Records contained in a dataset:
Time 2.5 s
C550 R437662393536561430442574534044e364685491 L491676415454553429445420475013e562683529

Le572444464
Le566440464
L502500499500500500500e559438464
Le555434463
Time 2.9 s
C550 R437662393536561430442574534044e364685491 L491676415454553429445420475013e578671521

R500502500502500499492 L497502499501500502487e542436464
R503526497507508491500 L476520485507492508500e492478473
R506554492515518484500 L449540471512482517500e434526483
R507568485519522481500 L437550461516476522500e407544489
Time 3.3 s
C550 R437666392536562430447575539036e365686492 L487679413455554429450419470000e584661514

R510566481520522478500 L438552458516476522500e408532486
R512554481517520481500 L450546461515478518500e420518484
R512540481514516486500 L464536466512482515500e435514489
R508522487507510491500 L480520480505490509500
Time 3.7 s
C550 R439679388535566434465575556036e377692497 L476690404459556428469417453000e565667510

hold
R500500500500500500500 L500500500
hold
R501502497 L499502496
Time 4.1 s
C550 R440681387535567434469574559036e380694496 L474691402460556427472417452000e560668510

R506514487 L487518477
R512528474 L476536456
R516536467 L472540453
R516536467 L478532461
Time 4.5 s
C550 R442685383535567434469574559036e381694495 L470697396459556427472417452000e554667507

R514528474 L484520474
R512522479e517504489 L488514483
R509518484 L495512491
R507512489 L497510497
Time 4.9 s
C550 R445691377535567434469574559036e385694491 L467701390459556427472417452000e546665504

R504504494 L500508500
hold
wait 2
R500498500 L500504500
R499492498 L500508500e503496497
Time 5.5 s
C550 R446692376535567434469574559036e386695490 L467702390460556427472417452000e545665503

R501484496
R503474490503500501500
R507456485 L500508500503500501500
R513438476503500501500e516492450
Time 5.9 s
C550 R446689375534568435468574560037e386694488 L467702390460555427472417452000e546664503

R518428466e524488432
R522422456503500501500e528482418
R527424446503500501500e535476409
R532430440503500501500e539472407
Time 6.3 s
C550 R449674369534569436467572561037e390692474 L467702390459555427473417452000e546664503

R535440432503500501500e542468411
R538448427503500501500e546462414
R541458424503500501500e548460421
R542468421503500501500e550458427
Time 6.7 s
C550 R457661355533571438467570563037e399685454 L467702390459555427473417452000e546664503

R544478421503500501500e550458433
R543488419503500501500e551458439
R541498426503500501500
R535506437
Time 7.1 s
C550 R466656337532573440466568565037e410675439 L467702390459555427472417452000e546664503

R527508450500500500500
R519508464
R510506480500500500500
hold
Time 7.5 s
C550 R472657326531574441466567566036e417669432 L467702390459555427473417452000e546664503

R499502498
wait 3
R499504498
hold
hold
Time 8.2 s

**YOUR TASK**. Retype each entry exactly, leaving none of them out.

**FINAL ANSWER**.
Time 2.5 s
C550 R437662393536561430442574534044e364685491 L491676415454553429445420475013e562683529

Le572444464
Le566440464
L502500499500500500500e559438464
Le555434463
Time 2.9 s
C550 R437662393536561430442574534044e364685491 L491676415454553429445420475013e578671521

R500502500502500499492 L497502499501500502487e542436464
R503526497507508491500 L476520485507492508500e492478473
R506554492515518484500 L449540471512482517500e434526483
R507568485519522481500 L437550461516476522500e407544489
Time 3.3 s
C550 R437666392536562430447575539036e365686492 L487679413455554429450419470000e584661514

R510566481520522478500 L438552458516476522500e408532486
R512554481517520481500 L450546461515478518500e420518484
R512540481514516486500 L464536466512482515500e435514489
R508522487507510491500 L480520480505490509500
Time 3.7 s
C550 R439679388535566434465575556036e377692497 L476690404459556428469417453000e565667510

hold
R500500500500500500500 L500500500
hold
R501502497 L499502496
Time 4.1 s
C550 R440681387535567434469574559036e380694496 L474691402460556427472417452000e560668510

R506514487 L487518477
R512528474 L476536456
R516536467 L472540453
R516536467 L478532461
Time 4.5 s
C550 R442685383535567434469574559036e381694495 L470697396459556427472417452000e554667507

R514528474 L484520474
R512522479e517504489 L488514483
R509518484 L495512491
R507512489 L497510497
Time 4.9 s
C550 R445691377535567434469574559036e385694491 L467701390459556427472417452000e546665504

R504504494 L500508500
hold
wait 2
R500498500 L500504500
R499492498 L500508500e503496497
Time 5.5 s
C550 R446692376535567434469574559036e386695490 L467702390460556427472417452000e545665503

R501484496
R503474490503500501500
R507456485 L500508500503500501500
R513438476503500501500e516492450
Time 5.9 s
C550 R446689375534568435468574560037e386694488 L467702390460555427472417452000e546664503

R518428466e524488432
R522422456503500501500e528482418
R527424446503500501500e535476409
R532430440503500501500e539472407
Time 6.3 s
C550 R449674369534569436467572561037e390692474 L467702390459555427473417452000e546664503

R535440432503500501500e542468411
R538448427503500501500e546462414
R541458424503500501500e548460421
R542468421503500501500e550458427
Time 6.7 s
C550 R457661355533571438467570563037e399685454 L467702390459555427473417452000e546664503

R544478421503500501500e550458433
R543488419503500501500e551458439
R541498426503500501500
R535506437
Time 7.1 s
C550 R466656337532573440466568565037e410675439 L467702390459555427472417452000e546664503

R527508450500500500500
R519508464
R510506480500500500500
hold
Time 7.5 s
C550 R472657326531574441466567566036e417669432 L467702390459555427473417452000e546664503

R499502498
wait 3
R499504498
hold
hold
Time 8.2 s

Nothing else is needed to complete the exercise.